Senator Hulse a well respected government critic of policy, was saying in an article the other day, that integration with Central America might not be a good thing. He was referring to the idea that eventually we would have a common currency. Both Guatemala and Mexico our neighbors have floating currency. You can buy and sell currency contracts on the open world market. Belize has a fixed currency and our government in Belize spend the money they expect to earn from expanding population and business, usually up to 20 years into the future. The fixed rate to the US dollar has advantages and disadvantages. There is no way to separate for instance our own inflation depreciation in our currency from that of the USA. In Guatemala and most of the bigger economies of Latin America, they are constantly doing that inflation adjusting by the mechanism of International currency exchange trades. It runs around 6% a year in Guatemala. Mexico has a different system slightly.

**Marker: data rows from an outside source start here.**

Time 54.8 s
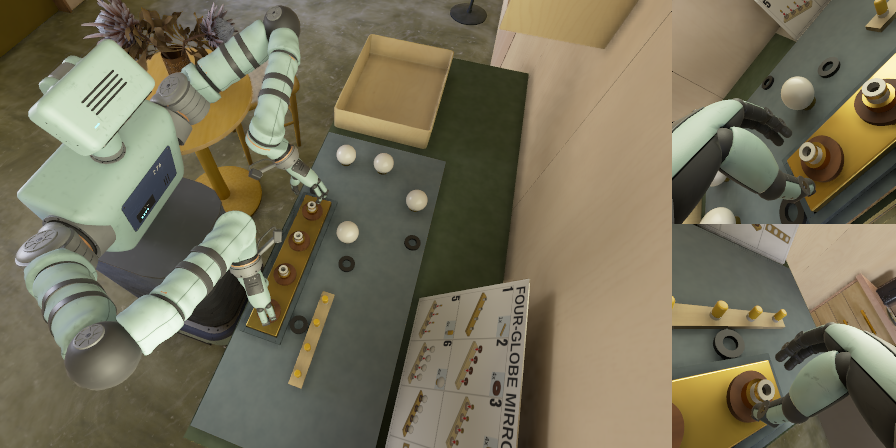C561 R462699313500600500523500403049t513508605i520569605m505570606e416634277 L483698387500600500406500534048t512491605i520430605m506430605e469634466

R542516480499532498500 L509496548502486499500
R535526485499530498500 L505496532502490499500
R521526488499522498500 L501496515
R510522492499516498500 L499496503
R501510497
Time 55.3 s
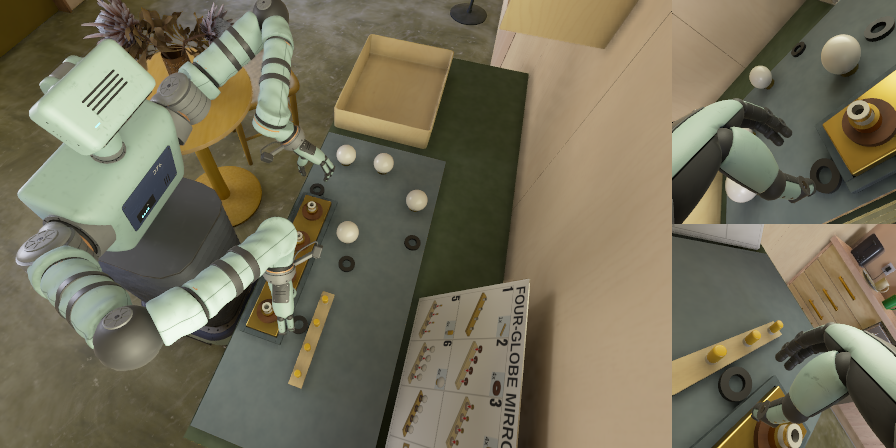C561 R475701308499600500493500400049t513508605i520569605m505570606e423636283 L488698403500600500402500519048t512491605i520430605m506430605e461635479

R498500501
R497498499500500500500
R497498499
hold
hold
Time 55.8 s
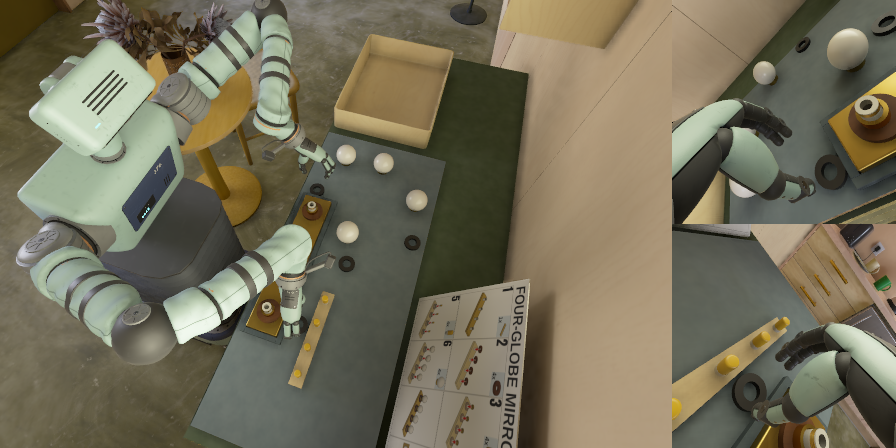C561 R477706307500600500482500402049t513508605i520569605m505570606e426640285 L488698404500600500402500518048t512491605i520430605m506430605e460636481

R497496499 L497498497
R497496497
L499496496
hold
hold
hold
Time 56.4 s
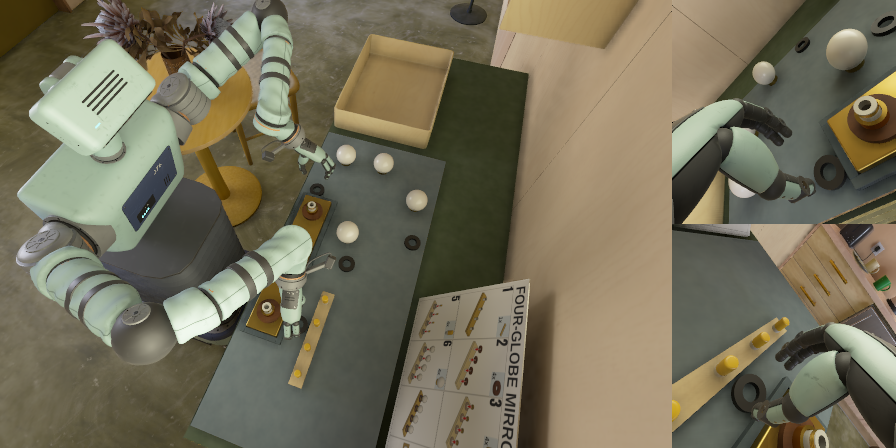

They seem to do a devaluation every 8 to 12 years, wiping out bank savings values in one slash. In between they sucker investors with offering high interest rates. The problem with different types of governments, Republics versus Parliamentary dictatorships such as ours, is that of controlling the spending by governments and bureaucrats. Government revenues have a way of expanding and contracting. When there is plenty, the governments do not save, they spend and spend and expand government usually. When revenues contract, there is huge pain in the government, as the size has become to big to handle financially. The cure is often worse than the disease. Many countries as the European Union shows and even the USA states and municipal governments are incapable of saving and running on fixed balanced budgets. Senator Hulse may have a worrisome point about a Central American currency, but I cannot see our leaders, either present, or future capable of managing our economy to the point that Belize would even be able to join a Central American currency. Our National Debt to GDP ratio shows that. We just do not have the management leadership in our political system organization model.